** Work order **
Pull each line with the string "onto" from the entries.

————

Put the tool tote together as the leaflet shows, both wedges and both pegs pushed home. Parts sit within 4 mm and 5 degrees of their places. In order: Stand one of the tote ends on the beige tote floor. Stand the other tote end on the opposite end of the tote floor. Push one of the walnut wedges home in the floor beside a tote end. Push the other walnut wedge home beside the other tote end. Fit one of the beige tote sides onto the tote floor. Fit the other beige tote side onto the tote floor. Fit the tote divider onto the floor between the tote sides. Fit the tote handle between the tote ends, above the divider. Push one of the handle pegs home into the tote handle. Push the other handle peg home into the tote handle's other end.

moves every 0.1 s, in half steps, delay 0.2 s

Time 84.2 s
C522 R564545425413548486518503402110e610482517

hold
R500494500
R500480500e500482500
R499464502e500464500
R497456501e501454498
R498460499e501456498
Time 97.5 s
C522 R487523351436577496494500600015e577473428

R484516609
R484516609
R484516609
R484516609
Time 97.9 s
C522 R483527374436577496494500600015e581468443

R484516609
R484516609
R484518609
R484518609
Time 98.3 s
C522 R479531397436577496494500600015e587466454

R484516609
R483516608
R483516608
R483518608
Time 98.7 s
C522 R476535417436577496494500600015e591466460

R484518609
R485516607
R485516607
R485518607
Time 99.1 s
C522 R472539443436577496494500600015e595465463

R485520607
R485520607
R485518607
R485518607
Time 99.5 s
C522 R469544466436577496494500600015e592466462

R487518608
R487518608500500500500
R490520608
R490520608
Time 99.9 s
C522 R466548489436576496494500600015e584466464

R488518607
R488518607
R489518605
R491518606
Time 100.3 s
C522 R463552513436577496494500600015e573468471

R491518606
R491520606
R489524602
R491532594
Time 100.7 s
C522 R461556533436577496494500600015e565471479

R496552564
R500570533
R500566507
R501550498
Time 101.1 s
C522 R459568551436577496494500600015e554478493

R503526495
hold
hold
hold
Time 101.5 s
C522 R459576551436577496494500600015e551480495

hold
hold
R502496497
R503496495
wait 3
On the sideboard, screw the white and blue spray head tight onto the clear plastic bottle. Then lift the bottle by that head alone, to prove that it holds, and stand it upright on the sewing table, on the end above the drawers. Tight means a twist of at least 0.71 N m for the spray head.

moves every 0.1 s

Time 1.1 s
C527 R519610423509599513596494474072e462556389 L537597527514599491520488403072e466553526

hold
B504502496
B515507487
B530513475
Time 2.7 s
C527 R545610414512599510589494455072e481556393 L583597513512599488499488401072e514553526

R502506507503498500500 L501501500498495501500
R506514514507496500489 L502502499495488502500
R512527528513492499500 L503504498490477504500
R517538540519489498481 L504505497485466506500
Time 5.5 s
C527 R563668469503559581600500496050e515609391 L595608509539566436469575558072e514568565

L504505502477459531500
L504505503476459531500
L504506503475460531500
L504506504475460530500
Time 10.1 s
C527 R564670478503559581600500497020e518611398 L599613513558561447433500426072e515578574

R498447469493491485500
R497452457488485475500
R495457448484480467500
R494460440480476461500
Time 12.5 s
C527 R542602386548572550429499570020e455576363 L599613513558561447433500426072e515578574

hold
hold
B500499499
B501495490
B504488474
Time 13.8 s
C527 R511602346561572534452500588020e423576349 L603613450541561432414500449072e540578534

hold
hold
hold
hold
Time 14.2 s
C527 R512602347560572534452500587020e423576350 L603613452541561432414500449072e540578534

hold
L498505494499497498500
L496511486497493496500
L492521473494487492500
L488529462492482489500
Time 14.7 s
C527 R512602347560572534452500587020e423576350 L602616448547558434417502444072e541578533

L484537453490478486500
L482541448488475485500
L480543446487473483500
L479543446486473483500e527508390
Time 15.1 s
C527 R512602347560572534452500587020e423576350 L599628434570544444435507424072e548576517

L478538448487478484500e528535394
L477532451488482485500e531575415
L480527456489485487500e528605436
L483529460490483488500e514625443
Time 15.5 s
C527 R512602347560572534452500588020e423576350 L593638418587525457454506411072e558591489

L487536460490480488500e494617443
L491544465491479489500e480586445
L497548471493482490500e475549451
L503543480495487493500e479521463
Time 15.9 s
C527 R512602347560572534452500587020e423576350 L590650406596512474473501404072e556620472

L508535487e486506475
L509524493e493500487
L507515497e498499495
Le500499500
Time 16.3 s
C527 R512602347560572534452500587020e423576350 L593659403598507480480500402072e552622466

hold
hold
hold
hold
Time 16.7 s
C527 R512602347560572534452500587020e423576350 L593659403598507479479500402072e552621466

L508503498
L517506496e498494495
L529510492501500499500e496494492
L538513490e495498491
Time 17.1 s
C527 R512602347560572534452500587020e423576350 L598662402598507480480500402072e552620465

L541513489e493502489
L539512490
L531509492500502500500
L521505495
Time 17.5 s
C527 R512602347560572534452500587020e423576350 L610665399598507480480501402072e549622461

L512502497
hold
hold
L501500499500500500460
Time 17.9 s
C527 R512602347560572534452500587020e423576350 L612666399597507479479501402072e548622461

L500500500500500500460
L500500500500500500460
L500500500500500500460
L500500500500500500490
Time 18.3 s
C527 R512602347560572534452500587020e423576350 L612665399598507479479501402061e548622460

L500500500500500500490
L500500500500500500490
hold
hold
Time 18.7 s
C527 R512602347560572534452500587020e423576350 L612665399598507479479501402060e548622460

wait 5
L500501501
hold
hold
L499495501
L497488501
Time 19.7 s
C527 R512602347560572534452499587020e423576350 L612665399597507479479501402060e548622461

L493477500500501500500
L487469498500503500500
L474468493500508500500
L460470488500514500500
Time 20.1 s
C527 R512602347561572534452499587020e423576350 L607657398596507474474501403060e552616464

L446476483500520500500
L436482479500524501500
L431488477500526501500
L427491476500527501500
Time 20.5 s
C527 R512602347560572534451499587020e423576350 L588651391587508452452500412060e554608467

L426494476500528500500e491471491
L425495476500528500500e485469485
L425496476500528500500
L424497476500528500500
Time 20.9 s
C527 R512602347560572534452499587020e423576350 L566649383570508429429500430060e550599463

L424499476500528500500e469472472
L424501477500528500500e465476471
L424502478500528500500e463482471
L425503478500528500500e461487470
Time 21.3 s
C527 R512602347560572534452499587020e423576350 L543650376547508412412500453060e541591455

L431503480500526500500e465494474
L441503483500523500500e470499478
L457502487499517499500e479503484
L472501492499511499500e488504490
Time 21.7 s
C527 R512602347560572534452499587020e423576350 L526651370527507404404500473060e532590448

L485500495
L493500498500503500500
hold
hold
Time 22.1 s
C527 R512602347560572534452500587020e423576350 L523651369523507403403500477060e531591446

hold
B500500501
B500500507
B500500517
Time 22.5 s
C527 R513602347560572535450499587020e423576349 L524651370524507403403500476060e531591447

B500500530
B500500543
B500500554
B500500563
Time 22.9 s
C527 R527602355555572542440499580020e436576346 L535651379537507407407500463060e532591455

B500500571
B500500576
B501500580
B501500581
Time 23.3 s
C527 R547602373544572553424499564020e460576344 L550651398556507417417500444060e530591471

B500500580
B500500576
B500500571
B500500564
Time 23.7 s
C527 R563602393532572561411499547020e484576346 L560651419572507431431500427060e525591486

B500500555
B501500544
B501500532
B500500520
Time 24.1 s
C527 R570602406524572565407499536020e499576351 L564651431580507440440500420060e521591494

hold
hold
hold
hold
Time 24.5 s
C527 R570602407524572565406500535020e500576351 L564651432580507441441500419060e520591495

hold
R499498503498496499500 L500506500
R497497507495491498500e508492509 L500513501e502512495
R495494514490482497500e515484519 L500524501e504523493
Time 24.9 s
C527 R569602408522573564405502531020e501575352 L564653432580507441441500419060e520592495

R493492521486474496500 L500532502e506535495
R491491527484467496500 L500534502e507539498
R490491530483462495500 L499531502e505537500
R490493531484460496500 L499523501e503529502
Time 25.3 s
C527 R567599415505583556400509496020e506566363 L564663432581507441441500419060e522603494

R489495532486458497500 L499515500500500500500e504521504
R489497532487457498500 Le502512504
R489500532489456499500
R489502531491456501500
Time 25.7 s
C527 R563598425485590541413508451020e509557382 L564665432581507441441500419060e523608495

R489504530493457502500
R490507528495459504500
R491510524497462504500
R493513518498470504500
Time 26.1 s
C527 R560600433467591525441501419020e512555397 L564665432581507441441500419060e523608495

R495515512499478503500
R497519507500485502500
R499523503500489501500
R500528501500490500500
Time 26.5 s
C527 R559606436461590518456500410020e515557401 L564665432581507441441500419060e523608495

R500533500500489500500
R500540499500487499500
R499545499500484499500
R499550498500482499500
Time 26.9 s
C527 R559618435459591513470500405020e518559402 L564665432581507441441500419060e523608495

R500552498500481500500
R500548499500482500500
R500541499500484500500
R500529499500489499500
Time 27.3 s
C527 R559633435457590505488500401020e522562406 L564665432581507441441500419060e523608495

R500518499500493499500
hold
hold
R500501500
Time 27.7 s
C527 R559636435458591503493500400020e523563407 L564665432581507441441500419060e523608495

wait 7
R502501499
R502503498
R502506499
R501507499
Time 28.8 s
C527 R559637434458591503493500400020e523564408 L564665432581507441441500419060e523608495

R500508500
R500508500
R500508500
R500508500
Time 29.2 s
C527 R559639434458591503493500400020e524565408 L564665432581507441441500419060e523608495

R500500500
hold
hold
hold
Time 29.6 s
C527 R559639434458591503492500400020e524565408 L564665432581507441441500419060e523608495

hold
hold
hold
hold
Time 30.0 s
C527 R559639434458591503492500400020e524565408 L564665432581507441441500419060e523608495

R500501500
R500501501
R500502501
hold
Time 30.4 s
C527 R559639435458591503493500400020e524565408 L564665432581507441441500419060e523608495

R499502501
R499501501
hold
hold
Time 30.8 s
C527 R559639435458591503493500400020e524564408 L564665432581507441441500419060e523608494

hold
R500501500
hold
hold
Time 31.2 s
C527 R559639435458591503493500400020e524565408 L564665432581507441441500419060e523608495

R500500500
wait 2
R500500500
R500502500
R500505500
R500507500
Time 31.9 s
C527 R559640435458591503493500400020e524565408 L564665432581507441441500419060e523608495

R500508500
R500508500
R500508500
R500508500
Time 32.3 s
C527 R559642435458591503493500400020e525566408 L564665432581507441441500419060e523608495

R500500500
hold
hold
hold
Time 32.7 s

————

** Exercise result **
Put the tool tote together as the leaflet shows, both wedges and both pegs pushed home. Parts sit within 4 mm and 5 degrees of their places. In order: Stand one of the tote ends on the beige tote floor. Stand the other tote end on the opposite end of the tote floor. Push one of the walnut wedges home in the floor beside a tote end. Push the other walnut wedge home beside the other tote end. Fit one of the beige tote sides onto the tote floor. Fit the other beige tote side onto the tote floor. Fit the tote divider onto the floor between the tote sides. Fit the tote handle between the tote ends, above the divider. Push one of the handle pegs home into the tote handle. Push the other handle peg home into the tote handle's other end.
On the sideboard, screw the white and blue spray head tight onto the clear plastic bottle. Then lift the bottle by that head alone, to prove that it holds, and stand it upright on the sewing table, on the end above the drawers. Tight means a twist of at least 0.71 N m for the spray head.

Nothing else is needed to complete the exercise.